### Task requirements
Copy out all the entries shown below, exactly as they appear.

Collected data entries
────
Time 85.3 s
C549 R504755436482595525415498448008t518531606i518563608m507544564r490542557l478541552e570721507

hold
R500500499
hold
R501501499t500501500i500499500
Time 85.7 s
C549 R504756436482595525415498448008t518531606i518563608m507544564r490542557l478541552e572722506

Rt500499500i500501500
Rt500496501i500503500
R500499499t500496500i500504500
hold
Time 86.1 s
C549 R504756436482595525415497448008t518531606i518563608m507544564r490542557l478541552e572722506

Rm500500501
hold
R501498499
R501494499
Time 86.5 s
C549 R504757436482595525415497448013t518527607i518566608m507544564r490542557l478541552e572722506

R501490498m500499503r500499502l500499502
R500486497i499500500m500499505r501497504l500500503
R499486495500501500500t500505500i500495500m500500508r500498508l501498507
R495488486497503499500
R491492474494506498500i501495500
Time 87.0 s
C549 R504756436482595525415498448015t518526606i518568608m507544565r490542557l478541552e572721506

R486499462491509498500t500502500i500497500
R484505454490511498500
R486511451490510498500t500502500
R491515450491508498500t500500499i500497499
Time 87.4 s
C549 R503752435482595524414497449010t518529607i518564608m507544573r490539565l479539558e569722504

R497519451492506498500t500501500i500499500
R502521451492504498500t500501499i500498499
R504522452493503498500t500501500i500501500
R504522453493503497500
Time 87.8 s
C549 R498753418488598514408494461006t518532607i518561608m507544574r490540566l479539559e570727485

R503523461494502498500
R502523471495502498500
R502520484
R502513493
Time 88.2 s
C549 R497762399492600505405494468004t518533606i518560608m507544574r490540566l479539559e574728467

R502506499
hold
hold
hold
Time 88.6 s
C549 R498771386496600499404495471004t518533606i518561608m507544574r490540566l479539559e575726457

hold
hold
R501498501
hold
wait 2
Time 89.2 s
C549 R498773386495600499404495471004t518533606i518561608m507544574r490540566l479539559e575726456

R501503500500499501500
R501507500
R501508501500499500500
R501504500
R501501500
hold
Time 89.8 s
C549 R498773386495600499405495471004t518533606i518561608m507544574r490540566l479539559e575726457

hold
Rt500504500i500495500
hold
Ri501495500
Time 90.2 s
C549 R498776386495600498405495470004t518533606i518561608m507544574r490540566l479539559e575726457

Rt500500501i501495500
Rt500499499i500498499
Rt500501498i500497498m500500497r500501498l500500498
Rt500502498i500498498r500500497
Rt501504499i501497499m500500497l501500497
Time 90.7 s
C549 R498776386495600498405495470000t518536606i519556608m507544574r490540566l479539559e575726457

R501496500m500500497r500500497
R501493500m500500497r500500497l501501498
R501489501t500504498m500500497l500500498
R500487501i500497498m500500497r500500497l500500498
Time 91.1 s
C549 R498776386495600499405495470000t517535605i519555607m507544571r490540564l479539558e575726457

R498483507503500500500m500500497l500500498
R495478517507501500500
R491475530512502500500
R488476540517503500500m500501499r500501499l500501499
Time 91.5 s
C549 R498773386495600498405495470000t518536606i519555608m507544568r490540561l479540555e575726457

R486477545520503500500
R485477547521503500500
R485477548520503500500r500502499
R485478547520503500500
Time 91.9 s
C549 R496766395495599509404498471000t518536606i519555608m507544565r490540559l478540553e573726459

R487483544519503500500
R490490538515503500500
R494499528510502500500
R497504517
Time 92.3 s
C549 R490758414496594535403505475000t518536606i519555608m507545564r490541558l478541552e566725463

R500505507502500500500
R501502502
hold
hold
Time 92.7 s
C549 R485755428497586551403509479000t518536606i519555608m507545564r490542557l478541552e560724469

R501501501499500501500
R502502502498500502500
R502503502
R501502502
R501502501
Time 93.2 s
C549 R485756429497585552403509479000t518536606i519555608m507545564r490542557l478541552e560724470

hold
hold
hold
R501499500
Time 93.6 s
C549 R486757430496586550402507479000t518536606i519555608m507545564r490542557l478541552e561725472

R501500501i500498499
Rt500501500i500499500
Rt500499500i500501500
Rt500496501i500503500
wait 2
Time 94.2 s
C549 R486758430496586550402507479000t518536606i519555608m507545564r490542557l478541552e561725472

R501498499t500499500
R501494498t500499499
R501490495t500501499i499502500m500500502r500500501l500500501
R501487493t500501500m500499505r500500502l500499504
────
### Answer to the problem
Time 85.3 s
C549 R504755436482595525415498448008t518531606i518563608m507544564r490542557l478541552e570721507

hold
R500500499
hold
R501501499t500501500i500499500
Time 85.7 s
C549 R504756436482595525415498448008t518531606i518563608m507544564r490542557l478541552e572722506

Rt500499500i500501500
Rt500496501i500503500
R500499499t500496500i500504500
hold
Time 86.1 s
C549 R504756436482595525415497448008t518531606i518563608m507544564r490542557l478541552e572722506

Rm500500501
hold
R501498499
R501494499
Time 86.5 s
C549 R504757436482595525415497448013t518527607i518566608m507544564r490542557l478541552e572722506

R501490498m500499503r500499502l500499502
R500486497i499500500m500499505r501497504l500500503
R499486495500501500500t500505500i500495500m500500508r500498508l501498507
R495488486497503499500
R491492474494506498500i501495500
Time 87.0 s
C549 R504756436482595525415498448015t518526606i518568608m507544565r490542557l478541552e572721506

R486499462491509498500t500502500i500497500
R484505454490511498500
R486511451490510498500t500502500
R491515450491508498500t500500499i500497499
Time 87.4 s
C549 R503752435482595524414497449010t518529607i518564608m507544573r490539565l479539558e569722504

R497519451492506498500t500501500i500499500
R502521451492504498500t500501499i500498499
R504522452493503498500t500501500i500501500
R504522453493503497500
Time 87.8 s
C549 R498753418488598514408494461006t518532607i518561608m507544574r490540566l479539559e570727485

R503523461494502498500
R502523471495502498500
R502520484
R502513493
Time 88.2 s
C549 R497762399492600505405494468004t518533606i518560608m507544574r490540566l479539559e574728467

R502506499
hold
hold
hold
Time 88.6 s
C549 R498771386496600499404495471004t518533606i518561608m507544574r490540566l479539559e575726457

hold
hold
R501498501
hold
wait 2
Time 89.2 s
C549 R498773386495600499404495471004t518533606i518561608m507544574r490540566l479539559e575726456

R501503500500499501500
R501507500
R501508501500499500500
R501504500
R501501500
hold
Time 89.8 s
C549 R498773386495600499405495471004t518533606i518561608m507544574r490540566l479539559e575726457

hold
Rt500504500i500495500
hold
Ri501495500
Time 90.2 s
C549 R498776386495600498405495470004t518533606i518561608m507544574r490540566l479539559e575726457

Rt500500501i501495500
Rt500499499i500498499
Rt500501498i500497498m500500497r500501498l500500498
Rt500502498i500498498r500500497
Rt501504499i501497499m500500497l501500497
Time 90.7 s
C549 R498776386495600498405495470000t518536606i519556608m507544574r490540566l479539559e575726457

R501496500m500500497r500500497
R501493500m500500497r500500497l501501498
R501489501t500504498m500500497l500500498
R500487501i500497498m500500497r500500497l500500498
Time 91.1 s
C549 R498776386495600499405495470000t517535605i519555607m507544571r490540564l479539558e575726457

R498483507503500500500m500500497l500500498
R495478517507501500500
R491475530512502500500
R488476540517503500500m500501499r500501499l500501499
Time 91.5 s
C549 R498773386495600498405495470000t518536606i519555608m507544568r490540561l479540555e575726457

R486477545520503500500
R485477547521503500500
R485477548520503500500r500502499
R485478547520503500500
Time 91.9 s
C549 R496766395495599509404498471000t518536606i519555608m507544565r490540559l478540553e573726459

R487483544519503500500
R490490538515503500500
R494499528510502500500
R497504517
Time 92.3 s
C549 R490758414496594535403505475000t518536606i519555608m507545564r490541558l478541552e566725463

R500505507502500500500
R501502502
hold
hold
Time 92.7 s
C549 R485755428497586551403509479000t518536606i519555608m507545564r490542557l478541552e560724469

R501501501499500501500
R502502502498500502500
R502503502
R501502502
R501502501
Time 93.2 s
C549 R485756429497585552403509479000t518536606i519555608m507545564r490542557l478541552e560724470

hold
hold
hold
R501499500
Time 93.6 s
C549 R486757430496586550402507479000t518536606i519555608m507545564r490542557l478541552e561725472

R501500501i500498499
Rt500501500i500499500
Rt500499500i500501500
Rt500496501i500503500
wait 2
Time 94.2 s
C549 R486758430496586550402507479000t518536606i519555608m507545564r490542557l478541552e561725472

R501498499t500499500
R501494498t500499499
R501490495t500501499i499502500m500500502r500500501l500500501
R501487493t500501500m500499505r500500502l500499504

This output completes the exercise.